6. The method of claim 5 wherein the dynamic saliency estimation is a static saliency estimation map and the adjacent frames of the original map and the original map, and the dynamic saliency detection network is inputted simultaneously, the three are connected on the channel to obtain the input with the format (A, B, C), and the input with the format enters the convolution operation of the first layer through the following formula:

where W is the weight at convolution, b is the bias term, I_tAnd I_t+1For two adjacent frames, P_tIs I_tA temporally corresponding static saliency image; the convolution and deconvolution operations of the subsequent dynamic significance network are consistent with the network structure of the static significance; through the optical flow comparison of the pixel levels of two adjacent frames, a dynamic high-significance target can be better detected, and the significance recognition accuracy is improved.

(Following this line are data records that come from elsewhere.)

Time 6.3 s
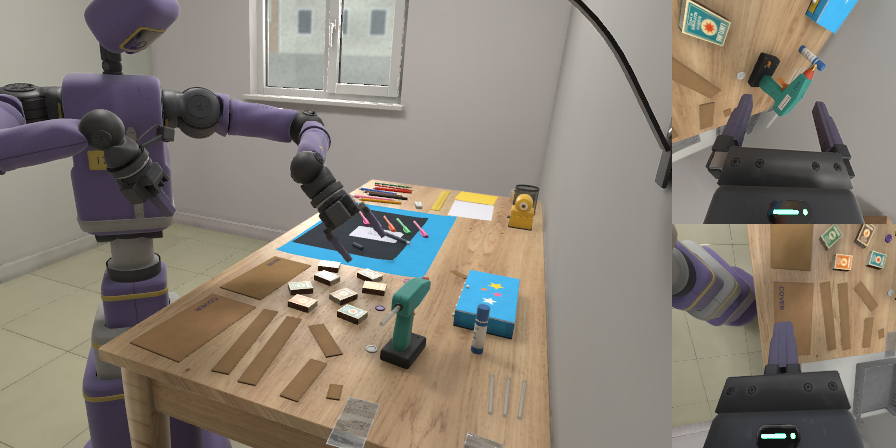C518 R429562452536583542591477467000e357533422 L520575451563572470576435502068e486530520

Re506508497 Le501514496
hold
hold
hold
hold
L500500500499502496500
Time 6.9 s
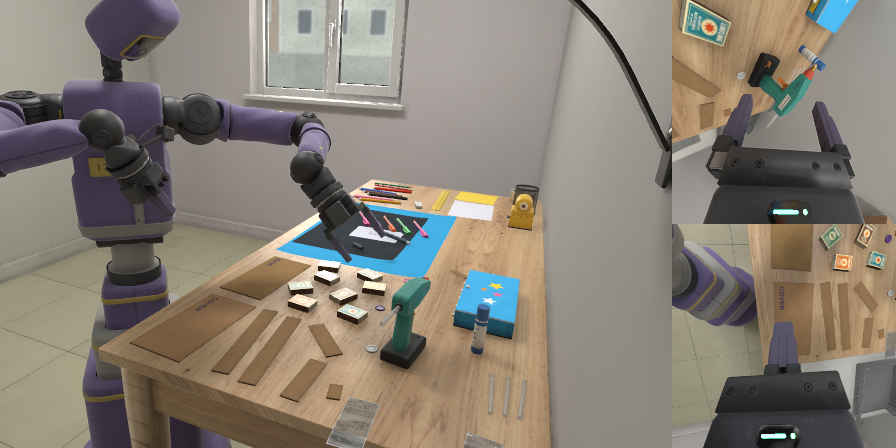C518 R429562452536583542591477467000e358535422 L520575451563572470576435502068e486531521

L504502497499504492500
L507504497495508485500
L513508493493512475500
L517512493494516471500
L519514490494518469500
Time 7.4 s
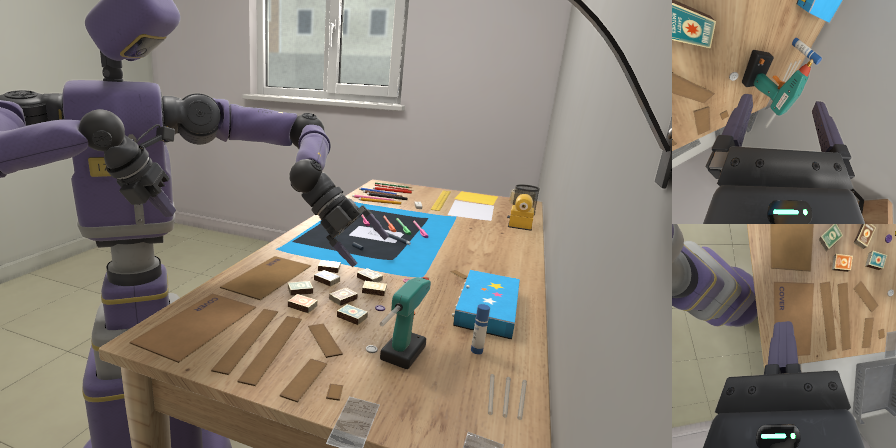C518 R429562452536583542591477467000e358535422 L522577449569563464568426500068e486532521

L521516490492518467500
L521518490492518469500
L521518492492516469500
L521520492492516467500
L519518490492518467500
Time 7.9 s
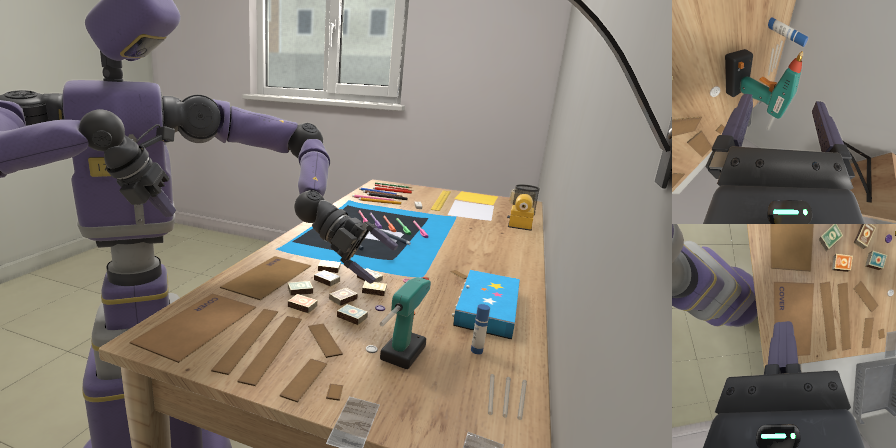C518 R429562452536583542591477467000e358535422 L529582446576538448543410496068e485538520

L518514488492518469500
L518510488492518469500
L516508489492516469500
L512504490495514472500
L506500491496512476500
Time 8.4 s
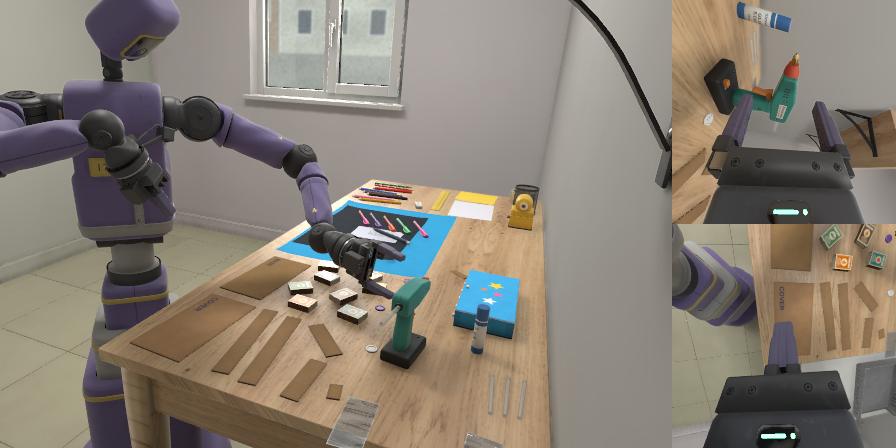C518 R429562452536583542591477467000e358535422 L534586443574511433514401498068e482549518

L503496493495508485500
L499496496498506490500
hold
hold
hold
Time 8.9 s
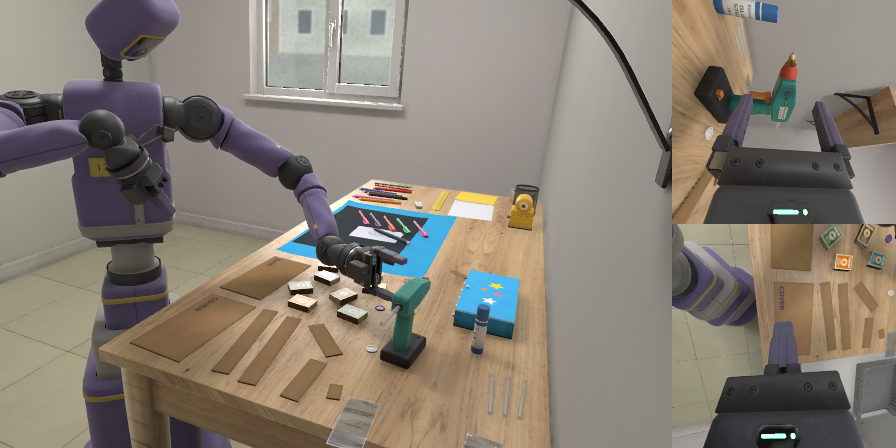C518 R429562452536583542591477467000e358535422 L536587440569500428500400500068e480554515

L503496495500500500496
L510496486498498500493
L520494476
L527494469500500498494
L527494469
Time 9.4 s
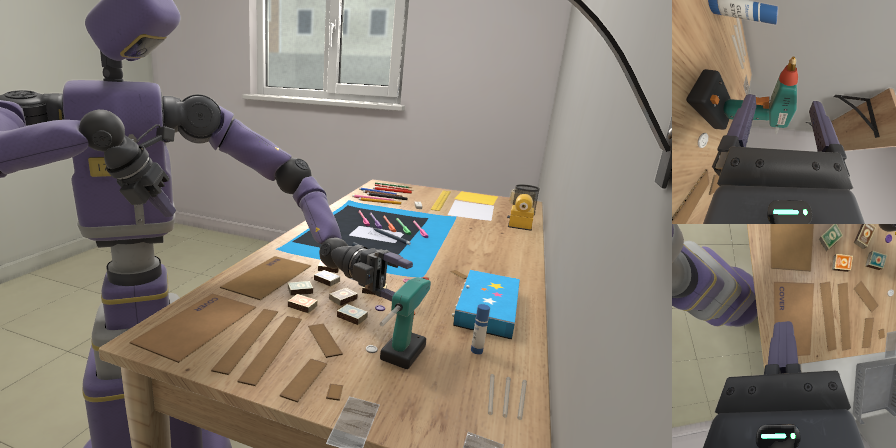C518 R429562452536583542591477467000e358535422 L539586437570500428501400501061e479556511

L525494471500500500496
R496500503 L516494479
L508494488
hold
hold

7. The method of claim 1, wherein YOLOv4 and significance detection-based headgear wear identification in step 3 is implemented by YOLOv4 dividing each input image into three scale outputs, each scale output corresponding to three prior frames, and the three outputs total nine prior frames for detection;

8. The method for identifying wearing of safety helmet based on YOLOv4 and significance detection as claimed in claim 1, wherein in step 4, in order to effectively distinguish the background part from the moving target part in the image, the model is divided into a static model and a dynamic model, and the static model and the dynamic model are combined with each other to capture the spatial and temporal information of the image simultaneously, and the significance map at pixel level is directly generated through a full convolution network;

9. The method for identifying wearing of safety helmet based on YOLOv4 and significance detection according to claim 1, wherein in step 6, high brightness white in significance estimation is defined as effective target, and black is defined as background; if the white proportion is large, the identified target is a valid target, and the recheck is passed; and if the black ratio is large, the identified target is a background, and the identification result is judged to be false detection.